Final answer:
To find the equation of the line, we can use the slope-intercept form of a linear equation. Using the two given points, we can find the slope and the y-intercept. Substituting these values into the slope-intercept form equation gives us the equation of the line in fully reduced form.
Step-by-step explanation:
To find the equation of the line that passes through the points (0, -7) and (5, -1), we can use the slope-intercept form of a linear equation, which is given by y = mx + b, where m is the slope and b is the y-intercept.

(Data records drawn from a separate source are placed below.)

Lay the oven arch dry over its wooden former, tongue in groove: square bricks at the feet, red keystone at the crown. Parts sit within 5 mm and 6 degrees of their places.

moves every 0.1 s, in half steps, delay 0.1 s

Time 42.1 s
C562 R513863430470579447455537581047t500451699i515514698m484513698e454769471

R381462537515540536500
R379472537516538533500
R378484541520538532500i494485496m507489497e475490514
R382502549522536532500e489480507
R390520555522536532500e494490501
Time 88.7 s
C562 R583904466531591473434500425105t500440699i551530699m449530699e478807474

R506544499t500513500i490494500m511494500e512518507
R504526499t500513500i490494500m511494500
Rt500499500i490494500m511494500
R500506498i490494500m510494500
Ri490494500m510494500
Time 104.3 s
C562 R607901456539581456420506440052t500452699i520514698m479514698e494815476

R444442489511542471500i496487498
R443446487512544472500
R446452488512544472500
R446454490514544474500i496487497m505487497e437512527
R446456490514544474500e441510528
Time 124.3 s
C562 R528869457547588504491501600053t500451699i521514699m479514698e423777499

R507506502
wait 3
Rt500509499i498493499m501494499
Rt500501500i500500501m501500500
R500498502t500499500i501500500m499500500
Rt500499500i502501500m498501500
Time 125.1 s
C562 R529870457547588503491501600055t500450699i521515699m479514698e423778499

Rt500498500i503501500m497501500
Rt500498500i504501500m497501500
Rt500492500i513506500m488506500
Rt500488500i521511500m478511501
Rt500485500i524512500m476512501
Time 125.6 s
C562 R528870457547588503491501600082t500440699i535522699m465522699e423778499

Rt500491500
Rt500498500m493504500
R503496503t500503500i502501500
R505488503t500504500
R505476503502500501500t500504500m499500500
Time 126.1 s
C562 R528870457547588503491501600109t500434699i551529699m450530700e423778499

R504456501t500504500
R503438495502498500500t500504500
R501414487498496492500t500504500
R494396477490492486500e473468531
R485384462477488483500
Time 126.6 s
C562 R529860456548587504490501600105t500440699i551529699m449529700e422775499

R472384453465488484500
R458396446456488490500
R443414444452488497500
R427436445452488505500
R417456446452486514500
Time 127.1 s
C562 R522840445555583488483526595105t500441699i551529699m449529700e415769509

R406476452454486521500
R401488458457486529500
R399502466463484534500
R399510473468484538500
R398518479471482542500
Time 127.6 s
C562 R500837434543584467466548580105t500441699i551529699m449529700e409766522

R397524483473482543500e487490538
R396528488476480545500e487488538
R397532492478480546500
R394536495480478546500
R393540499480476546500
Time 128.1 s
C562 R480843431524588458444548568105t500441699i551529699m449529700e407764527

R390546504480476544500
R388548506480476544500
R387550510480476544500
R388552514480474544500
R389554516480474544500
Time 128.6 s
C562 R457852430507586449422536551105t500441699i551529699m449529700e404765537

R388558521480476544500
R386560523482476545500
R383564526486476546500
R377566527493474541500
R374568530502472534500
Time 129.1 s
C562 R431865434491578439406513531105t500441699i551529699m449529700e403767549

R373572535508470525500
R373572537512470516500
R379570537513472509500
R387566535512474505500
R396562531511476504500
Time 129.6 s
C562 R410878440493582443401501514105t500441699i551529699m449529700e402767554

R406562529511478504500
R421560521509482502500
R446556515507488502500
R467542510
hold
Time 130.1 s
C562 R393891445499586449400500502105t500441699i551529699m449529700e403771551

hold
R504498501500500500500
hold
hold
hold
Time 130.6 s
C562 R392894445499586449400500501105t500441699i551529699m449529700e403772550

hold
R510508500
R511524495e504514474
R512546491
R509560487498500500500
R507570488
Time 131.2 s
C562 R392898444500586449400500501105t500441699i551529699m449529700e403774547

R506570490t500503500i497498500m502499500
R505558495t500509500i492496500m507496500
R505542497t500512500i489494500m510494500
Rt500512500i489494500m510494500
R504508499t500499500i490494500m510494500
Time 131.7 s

First, we need to find the slope (m) of the line. The slope is calculated using the formula m = (y2 - y1)/(x2 - x1), where (x1, y1) and (x2, y2) are the coordinates of the two points.
Using the given points, the slope (m) is calculated as follows: m = (-1 - (-7))/(5 - 0) = 6/5.
Now that we have the slope, we can substitute it into the slope-intercept form equation along with one of the points to find the y-intercept (b). Using the point (0, -7), we have -7 = (6/5)(0) + b, which simplifies to -7 = b. Therefore, the y-intercept is -7.
Finally, substituting the slope (m = 6/5) and y-intercept (b = -7) into the slope-intercept form equation, the fully reduced equation of the line is y = (6/5)x - 7. Therefore, the correct answer is (A) y = 1/5x - 7.